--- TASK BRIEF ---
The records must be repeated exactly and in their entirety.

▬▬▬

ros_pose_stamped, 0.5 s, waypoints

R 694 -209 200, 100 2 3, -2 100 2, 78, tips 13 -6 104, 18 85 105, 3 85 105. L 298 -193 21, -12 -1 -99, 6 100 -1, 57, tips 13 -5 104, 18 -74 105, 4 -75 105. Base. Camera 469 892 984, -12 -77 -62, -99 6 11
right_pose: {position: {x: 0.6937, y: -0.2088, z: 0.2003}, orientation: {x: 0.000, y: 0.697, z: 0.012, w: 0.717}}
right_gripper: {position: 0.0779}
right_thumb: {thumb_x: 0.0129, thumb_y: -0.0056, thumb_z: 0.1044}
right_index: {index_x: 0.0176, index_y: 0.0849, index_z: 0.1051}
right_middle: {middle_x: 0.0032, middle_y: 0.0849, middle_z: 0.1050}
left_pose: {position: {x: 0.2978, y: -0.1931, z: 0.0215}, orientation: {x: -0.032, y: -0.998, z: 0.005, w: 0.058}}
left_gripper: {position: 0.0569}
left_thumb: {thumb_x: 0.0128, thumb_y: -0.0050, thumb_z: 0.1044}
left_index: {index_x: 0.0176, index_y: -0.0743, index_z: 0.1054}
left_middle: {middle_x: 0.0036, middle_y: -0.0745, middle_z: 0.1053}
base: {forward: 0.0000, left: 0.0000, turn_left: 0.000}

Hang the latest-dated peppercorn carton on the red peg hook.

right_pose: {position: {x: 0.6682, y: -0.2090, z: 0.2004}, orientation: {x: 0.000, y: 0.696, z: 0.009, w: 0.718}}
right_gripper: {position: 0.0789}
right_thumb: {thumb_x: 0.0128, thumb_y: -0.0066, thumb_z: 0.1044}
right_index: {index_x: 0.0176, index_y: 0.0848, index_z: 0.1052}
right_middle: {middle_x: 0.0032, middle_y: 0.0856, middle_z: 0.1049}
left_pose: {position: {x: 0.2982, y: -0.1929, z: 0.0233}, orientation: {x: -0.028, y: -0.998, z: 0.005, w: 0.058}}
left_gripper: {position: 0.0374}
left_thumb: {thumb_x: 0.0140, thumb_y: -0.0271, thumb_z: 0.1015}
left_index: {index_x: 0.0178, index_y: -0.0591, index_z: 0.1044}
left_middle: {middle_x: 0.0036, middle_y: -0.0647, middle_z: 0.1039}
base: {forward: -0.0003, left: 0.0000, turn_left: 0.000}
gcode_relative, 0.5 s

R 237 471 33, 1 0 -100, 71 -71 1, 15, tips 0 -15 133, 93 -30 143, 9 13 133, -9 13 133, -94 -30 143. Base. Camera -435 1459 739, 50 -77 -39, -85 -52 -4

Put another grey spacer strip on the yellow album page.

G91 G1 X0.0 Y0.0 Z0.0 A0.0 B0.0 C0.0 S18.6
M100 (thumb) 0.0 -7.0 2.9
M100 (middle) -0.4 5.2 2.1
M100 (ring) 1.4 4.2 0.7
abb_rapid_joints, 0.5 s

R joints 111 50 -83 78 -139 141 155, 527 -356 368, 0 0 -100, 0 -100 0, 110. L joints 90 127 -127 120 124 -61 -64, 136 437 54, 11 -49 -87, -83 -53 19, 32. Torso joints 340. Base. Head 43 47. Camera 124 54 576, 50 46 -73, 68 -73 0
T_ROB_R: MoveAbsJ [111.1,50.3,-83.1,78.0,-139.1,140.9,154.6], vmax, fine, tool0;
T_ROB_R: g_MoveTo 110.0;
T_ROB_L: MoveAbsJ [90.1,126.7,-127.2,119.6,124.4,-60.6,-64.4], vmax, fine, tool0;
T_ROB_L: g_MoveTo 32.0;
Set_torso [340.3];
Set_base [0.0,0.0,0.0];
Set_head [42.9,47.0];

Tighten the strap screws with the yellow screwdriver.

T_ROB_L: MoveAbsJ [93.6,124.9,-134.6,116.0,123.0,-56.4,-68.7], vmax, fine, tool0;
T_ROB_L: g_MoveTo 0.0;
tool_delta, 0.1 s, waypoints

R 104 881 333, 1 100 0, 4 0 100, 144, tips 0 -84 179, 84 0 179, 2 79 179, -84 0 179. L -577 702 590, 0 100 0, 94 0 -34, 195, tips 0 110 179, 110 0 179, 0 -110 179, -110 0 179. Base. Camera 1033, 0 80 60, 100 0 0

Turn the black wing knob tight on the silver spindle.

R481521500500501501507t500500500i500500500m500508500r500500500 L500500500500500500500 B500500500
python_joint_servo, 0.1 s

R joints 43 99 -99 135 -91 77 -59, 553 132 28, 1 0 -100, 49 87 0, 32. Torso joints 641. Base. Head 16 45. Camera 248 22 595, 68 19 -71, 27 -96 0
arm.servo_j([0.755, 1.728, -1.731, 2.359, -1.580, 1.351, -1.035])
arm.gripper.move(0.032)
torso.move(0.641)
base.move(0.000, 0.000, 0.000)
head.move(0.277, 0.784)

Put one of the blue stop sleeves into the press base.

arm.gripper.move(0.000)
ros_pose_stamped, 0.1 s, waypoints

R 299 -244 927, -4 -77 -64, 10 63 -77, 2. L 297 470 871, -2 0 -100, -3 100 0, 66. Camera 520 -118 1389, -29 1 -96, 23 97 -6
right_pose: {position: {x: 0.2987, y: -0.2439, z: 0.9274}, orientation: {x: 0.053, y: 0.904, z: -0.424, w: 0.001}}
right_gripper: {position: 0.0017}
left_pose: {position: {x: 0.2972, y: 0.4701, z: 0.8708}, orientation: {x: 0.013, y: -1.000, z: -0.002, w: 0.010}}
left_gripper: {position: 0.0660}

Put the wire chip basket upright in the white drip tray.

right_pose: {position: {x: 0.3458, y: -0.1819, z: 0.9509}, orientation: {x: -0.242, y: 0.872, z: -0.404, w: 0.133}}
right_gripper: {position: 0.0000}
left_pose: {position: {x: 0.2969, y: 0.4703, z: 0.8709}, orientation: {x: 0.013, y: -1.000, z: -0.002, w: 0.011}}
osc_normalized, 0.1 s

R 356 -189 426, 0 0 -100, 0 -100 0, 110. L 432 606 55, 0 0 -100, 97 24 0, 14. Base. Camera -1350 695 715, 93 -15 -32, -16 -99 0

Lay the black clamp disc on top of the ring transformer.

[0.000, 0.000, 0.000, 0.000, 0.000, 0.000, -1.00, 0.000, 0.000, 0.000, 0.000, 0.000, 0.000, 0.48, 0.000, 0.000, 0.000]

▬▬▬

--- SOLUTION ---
ros_pose_stamped, 0.5 s, waypoints

R 694 -209 200, 100 2 3, -2 100 2, 78, tips 13 -6 104, 18 85 105, 3 85 105. L 298 -193 21, -12 -1 -99, 6 100 -1, 57, tips 13 -5 104, 18 -74 105, 4 -75 105. Base. Camera 469 892 984, -12 -77 -62, -99 6 11
right_pose: {position: {x: 0.6937, y: -0.2088, z: 0.2003}, orientation: {x: 0.000, y: 0.697, z: 0.012, w: 0.717}}
right_gripper: {position: 0.0779}
right_thumb: {thumb_x: 0.0129, thumb_y: -0.0056, thumb_z: 0.1044}
right_index: {index_x: 0.0176, index_y: 0.0849, index_z: 0.1051}
right_middle: {middle_x: 0.0032, middle_y: 0.0849, middle_z: 0.1050}
left_pose: {position: {x: 0.2978, y: -0.1931, z: 0.0215}, orientation: {x: -0.032, y: -0.998, z: 0.005, w: 0.058}}
left_gripper: {position: 0.0569}
left_thumb: {thumb_x: 0.0128, thumb_y: -0.0050, thumb_z: 0.1044}
left_index: {index_x: 0.0176, index_y: -0.0743, index_z: 0.1054}
left_middle: {middle_x: 0.0036, middle_y: -0.0745, middle_z: 0.1053}
base: {forward: 0.0000, left: 0.0000, turn_left: 0.000}

Hang the latest-dated peppercorn carton on the red peg hook.

right_pose: {position: {x: 0.6682, y: -0.2090, z: 0.2004}, orientation: {x: 0.000, y: 0.696, z: 0.009, w: 0.718}}
right_gripper: {position: 0.0789}
right_thumb: {thumb_x: 0.0128, thumb_y: -0.0066, thumb_z: 0.1044}
right_index: {index_x: 0.0176, index_y: 0.0848, index_z: 0.1052}
right_middle: {middle_x: 0.0032, middle_y: 0.0856, middle_z: 0.1049}
left_pose: {position: {x: 0.2982, y: -0.1929, z: 0.0233}, orientation: {x: -0.028, y: -0.998, z: 0.005, w: 0.058}}
left_gripper: {position: 0.0374}
left_thumb: {thumb_x: 0.0140, thumb_y: -0.0271, thumb_z: 0.1015}
left_index: {index_x: 0.0178, index_y: -0.0591, index_z: 0.1044}
left_middle: {middle_x: 0.0036, middle_y: -0.0647, middle_z: 0.1039}
base: {forward: -0.0003, left: 0.0000, turn_left: 0.000}
gcode_relative, 0.5 s

R 237 471 33, 1 0 -100, 71 -71 1, 15, tips 0 -15 133, 93 -30 143, 9 13 133, -9 13 133, -94 -30 143. Base. Camera -435 1459 739, 50 -77 -39, -85 -52 -4

Put another grey spacer strip on the yellow album page.

G91 G1 X0.0 Y0.0 Z0.0 A0.0 B0.0 C0.0 S18.6
M100 (thumb) 0.0 -7.0 2.9
M100 (middle) -0.4 5.2 2.1
M100 (ring) 1.4 4.2 0.7
abb_rapid_joints, 0.5 s

R joints 111 50 -83 78 -139 141 155, 527 -356 368, 0 0 -100, 0 -100 0, 110. L joints 90 127 -127 120 124 -61 -64, 136 437 54, 11 -49 -87, -83 -53 19, 32. Torso joints 340. Base. Head 43 47. Camera 124 54 576, 50 46 -73, 68 -73 0
T_ROB_R: MoveAbsJ [111.1,50.3,-83.1,78.0,-139.1,140.9,154.6], vmax, fine, tool0;
T_ROB_R: g_MoveTo 110.0;
T_ROB_L: MoveAbsJ [90.1,126.7,-127.2,119.6,124.4,-60.6,-64.4], vmax, fine, tool0;
T_ROB_L: g_MoveTo 32.0;
Set_torso [340.3];
Set_base [0.0,0.0,0.0];
Set_head [42.9,47.0];

Tighten the strap screws with the yellow screwdriver.

T_ROB_L: MoveAbsJ [93.6,124.9,-134.6,116.0,123.0,-56.4,-68.7], vmax, fine, tool0;
T_ROB_L: g_MoveTo 0.0;
tool_delta, 0.1 s, waypoints

R 104 881 333, 1 100 0, 4 0 100, 144, tips 0 -84 179, 84 0 179, 2 79 179, -84 0 179. L -577 702 590, 0 100 0, 94 0 -34, 195, tips 0 110 179, 110 0 179, 0 -110 179, -110 0 179. Base. Camera 1033, 0 80 60, 100 0 0

Turn the black wing knob tight on the silver spindle.

R481521500500501501507t500500500i500500500m500508500r500500500 L500500500500500500500 B500500500
python_joint_servo, 0.1 s

R joints 43 99 -99 135 -91 77 -59, 553 132 28, 1 0 -100, 49 87 0, 32. Torso joints 641. Base. Head 16 45. Camera 248 22 595, 68 19 -71, 27 -96 0
arm.servo_j([0.755, 1.728, -1.731, 2.359, -1.580, 1.351, -1.035])
arm.gripper.move(0.032)
torso.move(0.641)
base.move(0.000, 0.000, 0.000)
head.move(0.277, 0.784)

Put one of the blue stop sleeves into the press base.

arm.gripper.move(0.000)
ros_pose_stamped, 0.1 s, waypoints

R 299 -244 927, -4 -77 -64, 10 63 -77, 2. L 297 470 871, -2 0 -100, -3 100 0, 66. Camera 520 -118 1389, -29 1 -96, 23 97 -6
right_pose: {position: {x: 0.2987, y: -0.2439, z: 0.9274}, orientation: {x: 0.053, y: 0.904, z: -0.424, w: 0.001}}
right_gripper: {position: 0.0017}
left_pose: {position: {x: 0.2972, y: 0.4701, z: 0.8708}, orientation: {x: 0.013, y: -1.000, z: -0.002, w: 0.010}}
left_gripper: {position: 0.0660}

Put the wire chip basket upright in the white drip tray.

right_pose: {position: {x: 0.3458, y: -0.1819, z: 0.9509}, orientation: {x: -0.242, y: 0.872, z: -0.404, w: 0.133}}
right_gripper: {position: 0.0000}
left_pose: {position: {x: 0.2969, y: 0.4703, z: 0.8709}, orientation: {x: 0.013, y: -1.000, z: -0.002, w: 0.011}}
osc_normalized, 0.1 s

R 356 -189 426, 0 0 -100, 0 -100 0, 110. L 432 606 55, 0 0 -100, 97 24 0, 14. Base. Camera -1350 695 715, 93 -15 -32, -16 -99 0

Lay the black clamp disc on top of the ring transformer.

[0.000, 0.000, 0.000, 0.000, 0.000, 0.000, -1.00, 0.000, 0.000, 0.000, 0.000, 0.000, 0.000, 0.48, 0.000, 0.000, 0.000]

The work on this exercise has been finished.